San Francisco-based fintech firm Ripple is altering its hiring strategy, seeking talent outside the United States due to ongoing regulatory challenges. Ripple's CEO, Brad Garlinghouse, disclosed in a Bloomberg interview on Wednesday that more than 80% of the company's new hires this year will be sourced from overseas jurisdictions.
Garlinghouse pointed out that regions such as Singapore, Hong Kong, and Dubai are providing clear rules for the crypto industry and fostering growth. This is in contrast to the situation in the U.S., where Ripple is engaged in a protracted legal battle with the Securities and Exchange Commission (SEC).

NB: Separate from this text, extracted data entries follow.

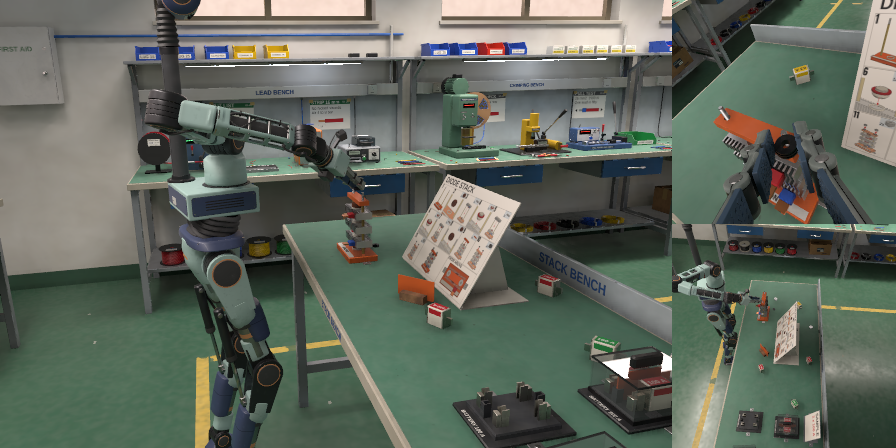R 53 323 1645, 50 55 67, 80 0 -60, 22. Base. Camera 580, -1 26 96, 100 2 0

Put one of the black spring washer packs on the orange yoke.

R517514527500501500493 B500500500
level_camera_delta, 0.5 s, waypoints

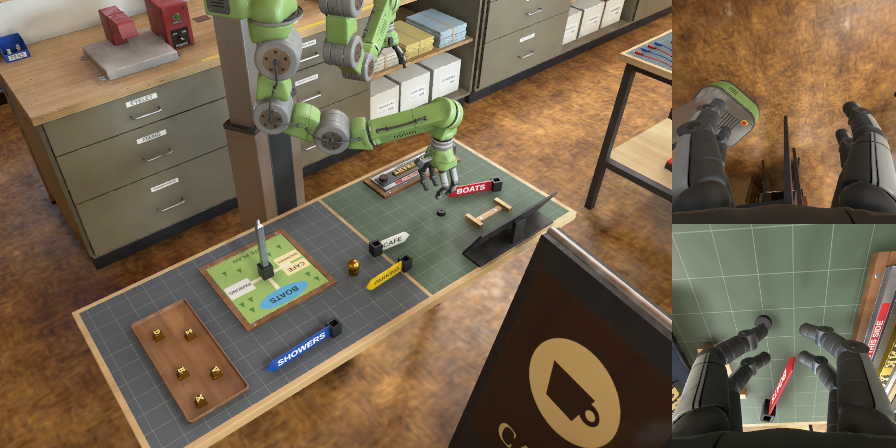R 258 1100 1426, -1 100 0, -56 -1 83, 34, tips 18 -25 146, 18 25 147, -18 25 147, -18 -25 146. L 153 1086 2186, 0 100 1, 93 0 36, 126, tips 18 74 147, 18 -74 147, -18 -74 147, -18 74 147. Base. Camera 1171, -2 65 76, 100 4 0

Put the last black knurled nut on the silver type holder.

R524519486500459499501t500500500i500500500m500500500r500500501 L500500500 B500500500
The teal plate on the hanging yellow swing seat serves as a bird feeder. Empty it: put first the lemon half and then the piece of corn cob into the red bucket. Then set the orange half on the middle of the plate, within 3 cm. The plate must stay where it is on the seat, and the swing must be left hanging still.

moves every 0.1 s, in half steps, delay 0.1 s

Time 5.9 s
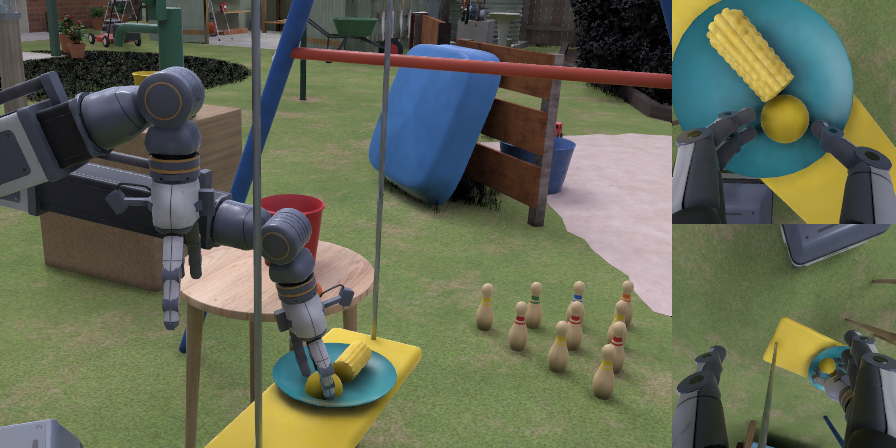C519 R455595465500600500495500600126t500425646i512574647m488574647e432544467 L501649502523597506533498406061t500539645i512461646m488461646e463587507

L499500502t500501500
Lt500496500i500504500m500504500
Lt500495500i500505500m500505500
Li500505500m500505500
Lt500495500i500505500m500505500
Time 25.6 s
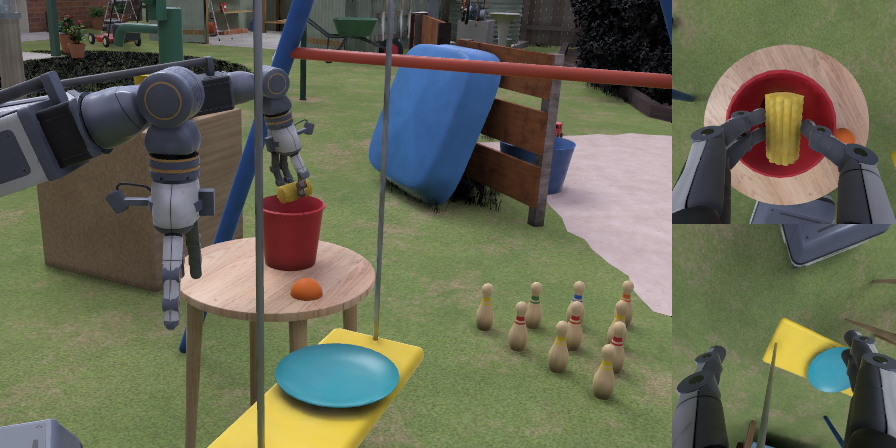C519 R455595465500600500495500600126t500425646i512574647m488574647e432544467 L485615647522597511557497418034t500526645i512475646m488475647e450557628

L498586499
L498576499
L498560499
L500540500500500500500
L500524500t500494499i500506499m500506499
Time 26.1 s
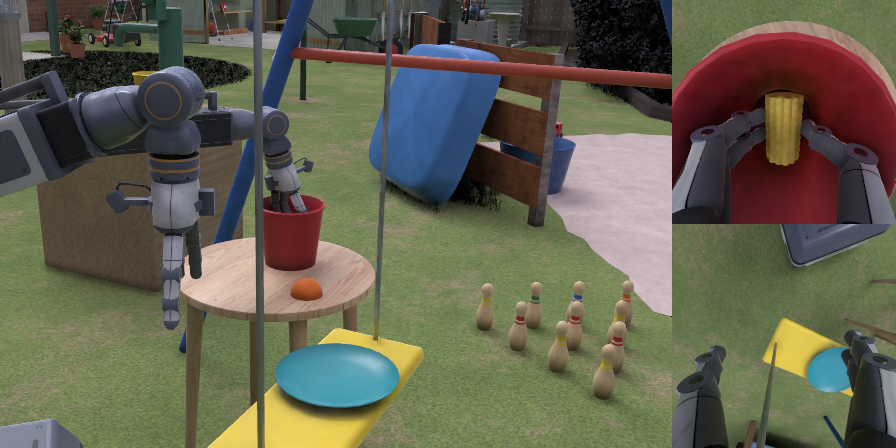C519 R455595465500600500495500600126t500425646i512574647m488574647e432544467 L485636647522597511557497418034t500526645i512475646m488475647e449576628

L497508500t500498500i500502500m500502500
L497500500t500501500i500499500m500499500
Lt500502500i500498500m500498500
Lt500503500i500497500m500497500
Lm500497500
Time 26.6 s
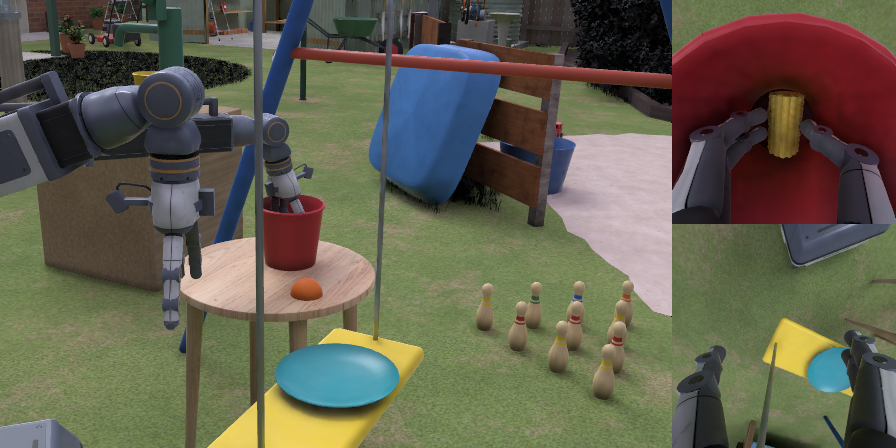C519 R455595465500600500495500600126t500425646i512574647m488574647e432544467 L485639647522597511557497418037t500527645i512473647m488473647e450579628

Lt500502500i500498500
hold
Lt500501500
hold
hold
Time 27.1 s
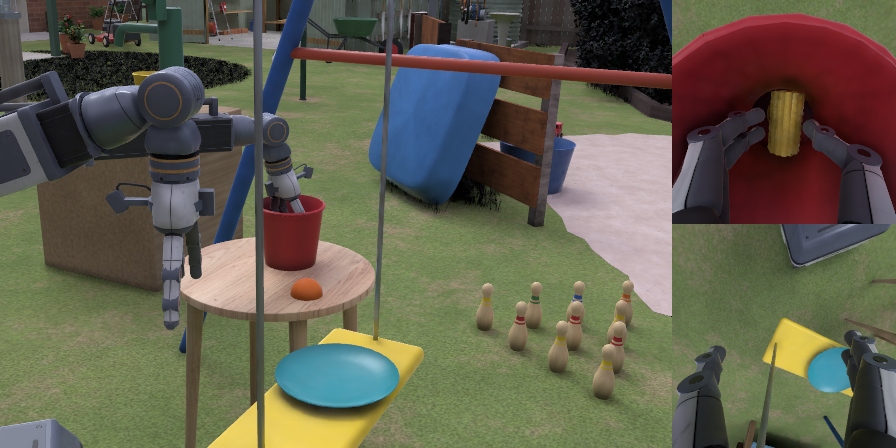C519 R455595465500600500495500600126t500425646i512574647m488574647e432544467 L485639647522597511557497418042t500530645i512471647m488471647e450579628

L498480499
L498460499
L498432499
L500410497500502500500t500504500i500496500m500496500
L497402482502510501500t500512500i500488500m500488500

The SEC has taken an assertive stance on regulating the crypto industry via enforcement and litigation. Ripple has already spent over $100 million in legal fees in its ongoing dispute with the federal regulator. Despite these challenges, Garlinghouse remains optimistic about a victory, stating that the government is continuing to fight a battle they've already lost.
On Tuesday, SEC Chair Gary Gensler reaffirmed his stance on digital assets despite recent court losses. He attributed difficulties in the crypto industry to non-compliance with securities laws. Bloomberg ETF analyst James Seyffart noted that many senators are criticizing Gensler for proposing rules without Congress's backing.
In response to whether there will be a shift in the U.S. regulatory environment, Garlinghouse expressed hope for change with new administrations and eventual congressional action. However, he noted that progress on developing legislation to clarify crypto's status has been slow.
The ongoing legal dispute and regulatory uncertainty have influenced Ripple's token, XRP. The asset has erased all gains made following a partial victory against the SEC in June and fell back to $0.47 this week. It was trading flat at $0.475 on Wednesday. Over the past two weeks, XRP has lost 11% of its value and remains down 86% from its January 2018 peak of $3.40.